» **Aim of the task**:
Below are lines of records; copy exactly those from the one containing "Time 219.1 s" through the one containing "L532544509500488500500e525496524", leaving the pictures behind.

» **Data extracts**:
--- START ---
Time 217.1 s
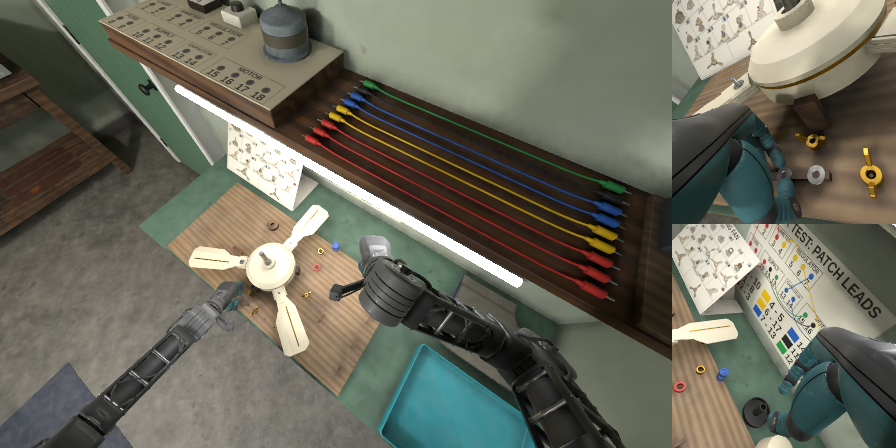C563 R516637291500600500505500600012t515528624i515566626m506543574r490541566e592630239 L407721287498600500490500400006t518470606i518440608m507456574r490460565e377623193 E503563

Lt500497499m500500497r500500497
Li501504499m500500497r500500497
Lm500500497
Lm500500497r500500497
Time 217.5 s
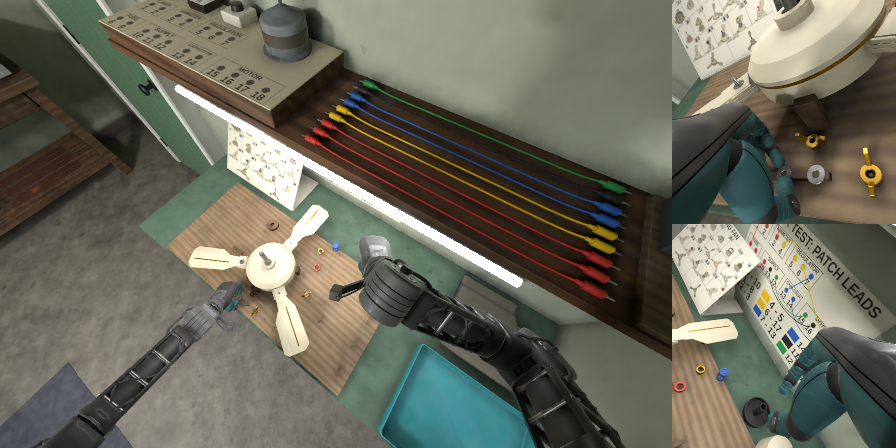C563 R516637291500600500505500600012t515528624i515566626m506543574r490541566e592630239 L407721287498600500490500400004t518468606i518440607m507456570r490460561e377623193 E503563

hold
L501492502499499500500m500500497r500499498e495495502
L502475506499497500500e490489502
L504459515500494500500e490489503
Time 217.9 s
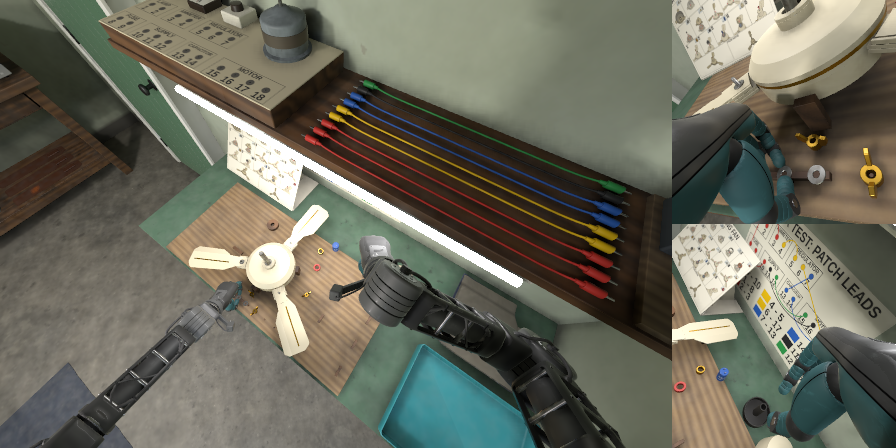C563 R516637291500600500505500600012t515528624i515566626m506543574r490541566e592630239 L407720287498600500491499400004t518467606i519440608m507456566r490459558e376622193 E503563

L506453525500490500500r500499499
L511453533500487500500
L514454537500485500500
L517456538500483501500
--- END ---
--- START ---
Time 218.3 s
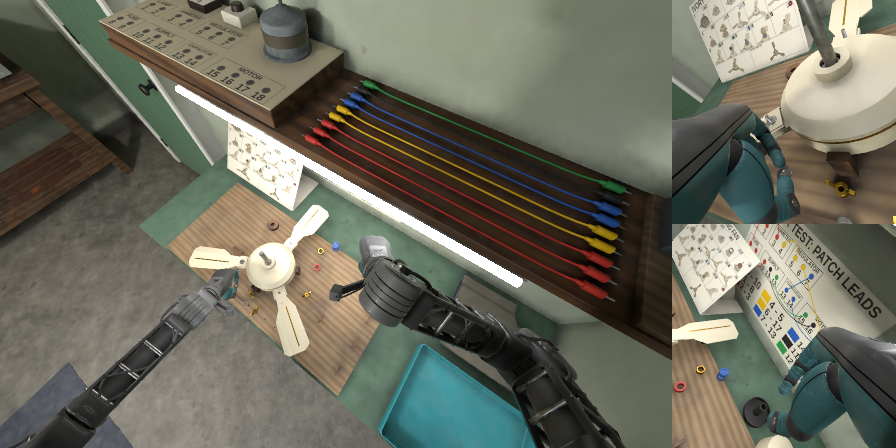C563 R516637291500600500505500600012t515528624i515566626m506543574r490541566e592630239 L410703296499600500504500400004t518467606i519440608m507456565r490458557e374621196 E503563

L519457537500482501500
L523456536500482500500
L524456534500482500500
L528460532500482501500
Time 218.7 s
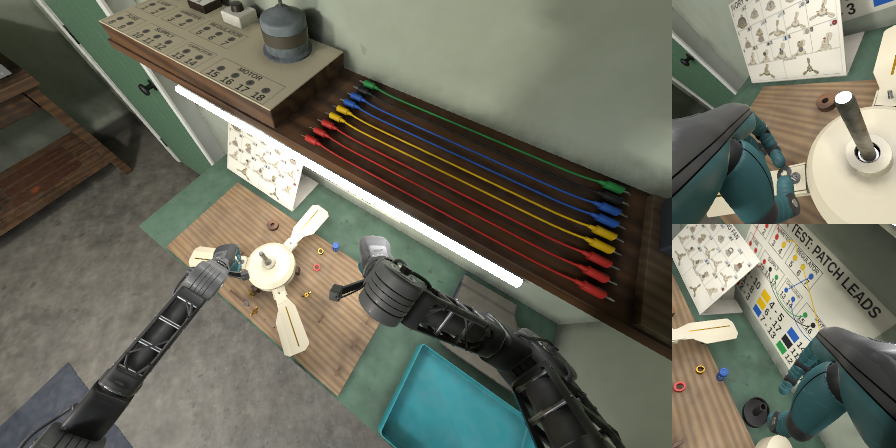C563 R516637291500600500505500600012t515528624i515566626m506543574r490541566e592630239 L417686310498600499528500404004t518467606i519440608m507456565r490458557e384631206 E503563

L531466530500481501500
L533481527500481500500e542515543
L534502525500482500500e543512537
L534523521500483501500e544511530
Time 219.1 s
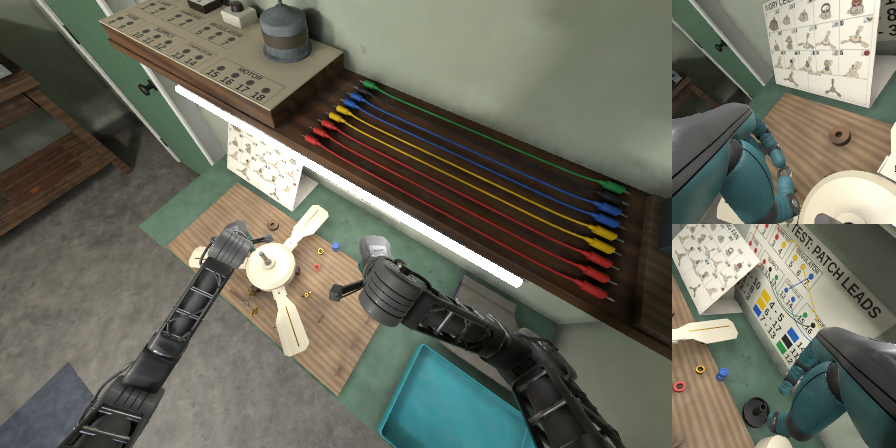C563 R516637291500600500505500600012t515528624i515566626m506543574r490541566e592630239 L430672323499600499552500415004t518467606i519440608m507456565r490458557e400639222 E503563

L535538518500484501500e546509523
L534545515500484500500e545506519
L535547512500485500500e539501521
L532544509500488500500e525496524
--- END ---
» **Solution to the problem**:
Time 219.1 s
C563 R516637291500600500505500600012t515528624i515566626m506543574r490541566e592630239 L430672323499600499552500415004t518467606i519440608m507456565r490458557e400639222 E503563

L535538518500484501500e546509523
L534545515500484500500e545506519
L535547512500485500500e539501521
L532544509500488500500e525496524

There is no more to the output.